EMDR (Göz Hareketleri ile Duyarsızlaştırma ve Yeniden İşleme) terapisi, çocuk ve ergen terapilerinde son yıllarda giderek yaygınlaşan bir yöntemdir. Hem yeni bir teknik olması hem de elde edilen olumlu sonuçlar nedeniyle, terapistler EMDR’yi kullanmaya daha fazla eğilim göstermektedir. Bu yazıda, çocuklar ve ergenlerle yapılan EMDR uygulamaları, fobik tepkiler ve dolaylı korkular üzerine yapılan çalışmalar ele alınacaktır.
EMDR Terapisi ve Çocuk-Ergenler
EMDR, çocuk ve ergenler ile çalışan terapistler için önemli bir tedavi aracı sunmaktadır. Geleneksel terapi modelleriyle karşılaştırıldığında, EMDR’ın sunduğu farklı versiyonlar, terapötik araçları zenginleştirerek terapi sürecine olumlu katkılar sağlamaktadır. Ancak, EMDR’ın etkili olabilmesi için çocuğun terapiye olan motivasyonu büyük önem taşır. Terapilere katılmayan, ilgisiz veya düşük dikkat seviyesine sahip çocukların motivasyonunun artırılması, terapi sürecinin başarısı açısından kritik rol oynar.
Çocuk ve Ergenlerde EMDR Uygulaması: Protokol ve Değişiklikler
Çocuklarla EMDR uygulaması yapılırken, standart protokol üzerinde değişiklikler yapılabilir. Terapist ve çocuk birlikte terapi hedeflerini belirlerken, olayın nedenlerine odaklanmak, çocuğun motivasyonunu artırmak açısından faydalıdır. Ayrıca, terapi hedefinin küçük adımlarla bölünmesi, daha fazla motivasyon sağlamaktadır. Çocuk ve ergenlerle yapılan EMDR seanslarında, hayal gücünü kullanma, kognisyonlar ve bedensel duyumlar üzerinde çok fazla odaklanmamak tercih edilir.

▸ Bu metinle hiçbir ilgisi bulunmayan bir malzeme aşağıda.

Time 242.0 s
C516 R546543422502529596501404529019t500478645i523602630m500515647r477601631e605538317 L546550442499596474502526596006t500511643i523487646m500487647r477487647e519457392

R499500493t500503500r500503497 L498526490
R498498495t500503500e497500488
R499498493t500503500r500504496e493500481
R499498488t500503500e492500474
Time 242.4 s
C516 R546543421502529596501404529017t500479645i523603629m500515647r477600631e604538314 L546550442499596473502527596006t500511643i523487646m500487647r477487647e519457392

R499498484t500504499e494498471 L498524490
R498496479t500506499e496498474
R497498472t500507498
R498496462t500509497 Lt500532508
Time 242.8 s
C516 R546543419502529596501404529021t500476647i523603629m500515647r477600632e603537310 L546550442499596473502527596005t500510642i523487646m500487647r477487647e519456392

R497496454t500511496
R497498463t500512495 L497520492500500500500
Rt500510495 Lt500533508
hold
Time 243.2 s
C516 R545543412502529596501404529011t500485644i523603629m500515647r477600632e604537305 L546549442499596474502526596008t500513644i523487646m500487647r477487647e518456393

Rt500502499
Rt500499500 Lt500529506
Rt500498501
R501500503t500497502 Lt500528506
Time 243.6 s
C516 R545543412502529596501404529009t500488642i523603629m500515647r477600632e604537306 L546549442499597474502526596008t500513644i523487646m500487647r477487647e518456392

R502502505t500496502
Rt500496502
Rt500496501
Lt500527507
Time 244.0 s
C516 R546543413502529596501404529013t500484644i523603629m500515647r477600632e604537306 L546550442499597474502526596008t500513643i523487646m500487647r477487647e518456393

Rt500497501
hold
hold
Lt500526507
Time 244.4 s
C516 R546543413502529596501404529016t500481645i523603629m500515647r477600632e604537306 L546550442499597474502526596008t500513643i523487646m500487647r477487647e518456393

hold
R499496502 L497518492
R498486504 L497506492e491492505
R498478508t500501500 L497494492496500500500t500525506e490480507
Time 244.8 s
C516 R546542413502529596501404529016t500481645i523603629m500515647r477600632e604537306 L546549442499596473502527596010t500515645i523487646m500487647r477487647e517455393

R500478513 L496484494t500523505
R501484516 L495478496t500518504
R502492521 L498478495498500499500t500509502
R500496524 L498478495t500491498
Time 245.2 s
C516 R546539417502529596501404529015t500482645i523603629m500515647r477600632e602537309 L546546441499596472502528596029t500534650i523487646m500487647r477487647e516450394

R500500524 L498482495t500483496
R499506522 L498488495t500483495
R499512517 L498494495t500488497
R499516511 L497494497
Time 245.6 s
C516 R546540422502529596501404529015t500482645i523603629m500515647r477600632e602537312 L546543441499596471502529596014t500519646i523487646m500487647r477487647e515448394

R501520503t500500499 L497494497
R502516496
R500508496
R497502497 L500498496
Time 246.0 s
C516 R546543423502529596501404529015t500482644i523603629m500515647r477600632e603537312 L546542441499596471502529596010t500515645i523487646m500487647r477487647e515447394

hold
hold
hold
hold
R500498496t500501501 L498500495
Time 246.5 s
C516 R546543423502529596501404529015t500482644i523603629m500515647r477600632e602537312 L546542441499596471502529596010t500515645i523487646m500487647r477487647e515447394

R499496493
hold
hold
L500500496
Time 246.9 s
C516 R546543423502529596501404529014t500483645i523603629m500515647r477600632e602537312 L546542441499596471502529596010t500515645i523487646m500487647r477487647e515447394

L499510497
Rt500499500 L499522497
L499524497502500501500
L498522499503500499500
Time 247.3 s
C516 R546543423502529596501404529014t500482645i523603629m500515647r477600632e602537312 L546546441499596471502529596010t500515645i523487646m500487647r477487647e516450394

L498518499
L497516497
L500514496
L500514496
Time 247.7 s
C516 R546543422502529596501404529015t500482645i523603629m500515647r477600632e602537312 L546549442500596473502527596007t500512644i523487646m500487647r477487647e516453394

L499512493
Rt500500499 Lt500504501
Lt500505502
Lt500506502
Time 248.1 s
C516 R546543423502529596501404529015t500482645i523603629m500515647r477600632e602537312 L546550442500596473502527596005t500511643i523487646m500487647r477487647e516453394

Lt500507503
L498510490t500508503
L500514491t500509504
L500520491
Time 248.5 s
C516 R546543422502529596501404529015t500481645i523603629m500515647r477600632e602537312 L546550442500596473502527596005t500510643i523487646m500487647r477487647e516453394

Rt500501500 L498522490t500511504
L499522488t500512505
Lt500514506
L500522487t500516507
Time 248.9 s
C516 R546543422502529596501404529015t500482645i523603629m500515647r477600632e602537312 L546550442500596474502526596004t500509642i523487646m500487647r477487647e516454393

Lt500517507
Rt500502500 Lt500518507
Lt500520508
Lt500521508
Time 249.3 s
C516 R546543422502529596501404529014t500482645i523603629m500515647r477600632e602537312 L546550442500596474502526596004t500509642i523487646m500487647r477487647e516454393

Çocuklar ve ergenlerde EMDR süreci genellikle daha hızlı gerçekleşebilir. Terapistin esnek yaklaşımı, tedavinin etkinliğini artırmaktadır.
Çocuklardaki Fobik Tepkiler ve EMDR
Özgül fobi, belirli nesne veya durumlara karşı duyulan sürekli ve belirgin korkulardır. EMDR, 6-17 yaş arasındaki çocuklarla yapılan çalışmalarda fobik tepkilerin üstesinden gelmek için başarılı bir yöntem olarak uygulanmıştır. Fobik korkular ile çalışırken EMDR’ın etkinliği gözlemlenmiştir. Çocuklar, korkularının kaynağını ifade edebilmiş, duygusal ve bedensel hislerini tanımlayabilmişlerdir. Çalışmalara katılan tüm çocuklar, EMDR prosedürünü başarıyla tamamlamış ve korkularıyla başa çıkmak için yeni beceriler edinmişlerdir.
Dolaylı Korkular ve EMDR
EMDR, genellikle travmatik olaylar sonrası çocuklarla çalışırken kullanılsa da, fobik çocuklarla yapılan çalışmaların sayısı daha azdır. Bir çalışma, 7-13 yaş arasındaki çocuklarla yapılmış ve dolaylı korkular üzerinde EMDR uygulanmıştır. Çocukların korkuları arasında hırsız, karanlıkta yalnız kalma veya köpek korkuları yer almaktadır. Bu çalışmada, EMDR terapisi, sanat terapisi ve kognitif davranışçı terapi birlikte uygulanmıştır.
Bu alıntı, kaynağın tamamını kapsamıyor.